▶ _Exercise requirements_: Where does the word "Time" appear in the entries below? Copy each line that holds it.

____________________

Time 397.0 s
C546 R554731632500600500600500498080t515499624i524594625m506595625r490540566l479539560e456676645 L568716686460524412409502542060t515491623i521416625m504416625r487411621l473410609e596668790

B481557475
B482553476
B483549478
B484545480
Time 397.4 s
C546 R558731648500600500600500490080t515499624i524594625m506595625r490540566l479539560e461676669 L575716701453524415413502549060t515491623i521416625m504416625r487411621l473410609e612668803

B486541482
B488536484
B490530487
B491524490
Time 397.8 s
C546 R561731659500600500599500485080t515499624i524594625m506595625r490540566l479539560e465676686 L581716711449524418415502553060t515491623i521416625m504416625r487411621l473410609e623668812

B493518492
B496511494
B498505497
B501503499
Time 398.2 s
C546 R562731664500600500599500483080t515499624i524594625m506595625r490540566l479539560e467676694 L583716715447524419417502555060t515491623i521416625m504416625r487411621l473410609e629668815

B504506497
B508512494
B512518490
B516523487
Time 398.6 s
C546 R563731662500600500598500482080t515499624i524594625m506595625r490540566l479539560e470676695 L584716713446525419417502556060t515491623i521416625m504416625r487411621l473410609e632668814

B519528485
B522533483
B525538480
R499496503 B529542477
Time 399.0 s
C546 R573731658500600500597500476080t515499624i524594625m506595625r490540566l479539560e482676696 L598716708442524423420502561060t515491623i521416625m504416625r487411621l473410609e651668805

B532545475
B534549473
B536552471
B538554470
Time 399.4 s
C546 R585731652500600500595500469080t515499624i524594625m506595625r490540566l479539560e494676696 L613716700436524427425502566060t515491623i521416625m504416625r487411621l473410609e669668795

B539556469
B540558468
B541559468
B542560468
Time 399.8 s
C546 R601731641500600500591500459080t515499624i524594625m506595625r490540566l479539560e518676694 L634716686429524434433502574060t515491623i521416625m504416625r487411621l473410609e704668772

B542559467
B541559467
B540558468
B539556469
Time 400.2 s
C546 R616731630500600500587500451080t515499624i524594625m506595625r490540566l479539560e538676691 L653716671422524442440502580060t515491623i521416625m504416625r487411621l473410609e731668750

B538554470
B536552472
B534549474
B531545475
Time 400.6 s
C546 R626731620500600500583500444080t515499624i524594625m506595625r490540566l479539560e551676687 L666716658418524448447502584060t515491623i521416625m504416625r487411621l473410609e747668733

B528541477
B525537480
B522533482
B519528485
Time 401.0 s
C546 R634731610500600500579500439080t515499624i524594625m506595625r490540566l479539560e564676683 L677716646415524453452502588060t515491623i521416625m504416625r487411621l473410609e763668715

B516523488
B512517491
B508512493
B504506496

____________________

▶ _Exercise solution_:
Time 397.0 s
Time 397.4 s
Time 397.8 s
Time 398.2 s
Time 398.6 s
Time 399.0 s
Time 399.4 s
Time 399.8 s
Time 400.2 s
Time 400.6 s
Time 401.0 s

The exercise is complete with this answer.